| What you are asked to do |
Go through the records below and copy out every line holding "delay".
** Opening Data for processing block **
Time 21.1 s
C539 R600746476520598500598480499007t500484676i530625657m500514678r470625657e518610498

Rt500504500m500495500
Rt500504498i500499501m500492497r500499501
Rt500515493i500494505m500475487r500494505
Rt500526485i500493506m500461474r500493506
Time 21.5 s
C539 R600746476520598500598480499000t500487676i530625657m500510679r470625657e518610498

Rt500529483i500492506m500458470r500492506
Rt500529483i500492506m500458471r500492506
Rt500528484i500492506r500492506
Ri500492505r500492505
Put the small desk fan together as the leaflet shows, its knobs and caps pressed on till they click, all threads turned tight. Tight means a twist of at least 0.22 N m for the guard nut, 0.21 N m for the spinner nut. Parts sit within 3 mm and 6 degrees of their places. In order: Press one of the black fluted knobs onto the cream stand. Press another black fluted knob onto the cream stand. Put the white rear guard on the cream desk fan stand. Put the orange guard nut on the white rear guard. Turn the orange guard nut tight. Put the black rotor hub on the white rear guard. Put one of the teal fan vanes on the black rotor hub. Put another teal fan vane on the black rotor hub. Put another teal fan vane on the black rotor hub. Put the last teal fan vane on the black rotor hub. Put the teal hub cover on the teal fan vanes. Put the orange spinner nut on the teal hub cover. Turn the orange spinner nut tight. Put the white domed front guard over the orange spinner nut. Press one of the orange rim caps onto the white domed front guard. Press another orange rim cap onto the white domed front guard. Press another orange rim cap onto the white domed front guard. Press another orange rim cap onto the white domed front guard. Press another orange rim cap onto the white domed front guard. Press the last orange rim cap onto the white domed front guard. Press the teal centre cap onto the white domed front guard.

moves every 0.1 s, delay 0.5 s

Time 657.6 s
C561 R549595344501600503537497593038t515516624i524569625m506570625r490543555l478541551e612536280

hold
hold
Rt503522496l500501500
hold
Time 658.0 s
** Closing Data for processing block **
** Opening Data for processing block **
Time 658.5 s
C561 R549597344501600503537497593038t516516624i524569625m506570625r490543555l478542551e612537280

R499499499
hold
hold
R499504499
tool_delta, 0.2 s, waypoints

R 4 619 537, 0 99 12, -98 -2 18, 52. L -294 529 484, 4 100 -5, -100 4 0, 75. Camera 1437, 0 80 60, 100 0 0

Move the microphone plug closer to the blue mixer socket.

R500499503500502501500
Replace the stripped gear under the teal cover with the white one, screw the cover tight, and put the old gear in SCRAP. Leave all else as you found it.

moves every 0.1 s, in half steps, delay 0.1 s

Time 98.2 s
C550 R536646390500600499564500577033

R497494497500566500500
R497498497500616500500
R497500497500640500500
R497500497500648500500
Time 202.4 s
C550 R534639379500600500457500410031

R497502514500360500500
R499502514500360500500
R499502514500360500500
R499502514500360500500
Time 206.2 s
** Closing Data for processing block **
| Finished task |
moves every 0.1 s, delay 0.5 s
moves every 0.1 s, in half steps, delay 0.1 s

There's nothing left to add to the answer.